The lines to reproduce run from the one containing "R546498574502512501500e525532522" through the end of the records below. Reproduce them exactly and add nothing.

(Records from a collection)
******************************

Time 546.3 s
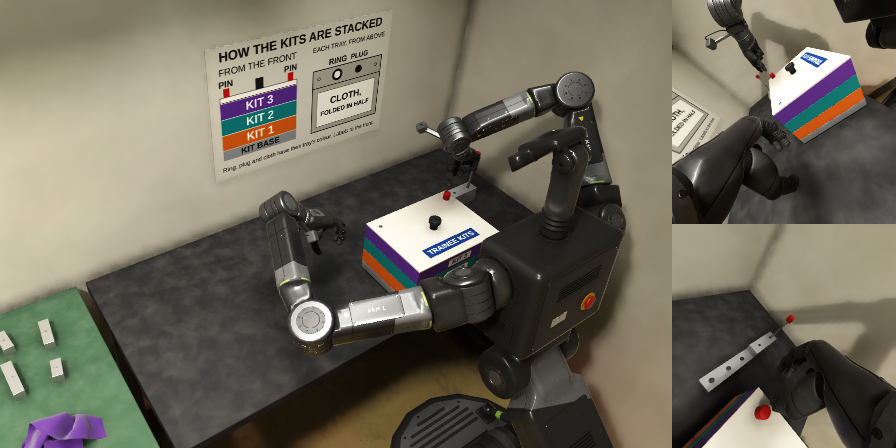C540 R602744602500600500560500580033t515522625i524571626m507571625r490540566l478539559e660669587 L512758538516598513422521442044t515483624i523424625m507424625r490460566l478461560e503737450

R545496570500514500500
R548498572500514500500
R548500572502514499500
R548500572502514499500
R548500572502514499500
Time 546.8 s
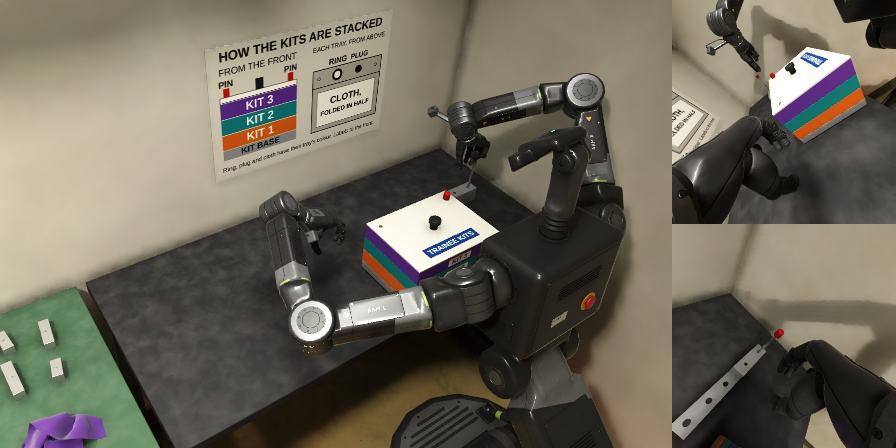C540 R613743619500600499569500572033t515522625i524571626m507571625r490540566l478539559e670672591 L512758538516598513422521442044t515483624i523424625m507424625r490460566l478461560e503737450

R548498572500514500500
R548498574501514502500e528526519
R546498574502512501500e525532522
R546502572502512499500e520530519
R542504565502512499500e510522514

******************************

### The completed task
R546498574502512501500e525532522
R546502572502512499500e520530519
R542504565502512499500e510522514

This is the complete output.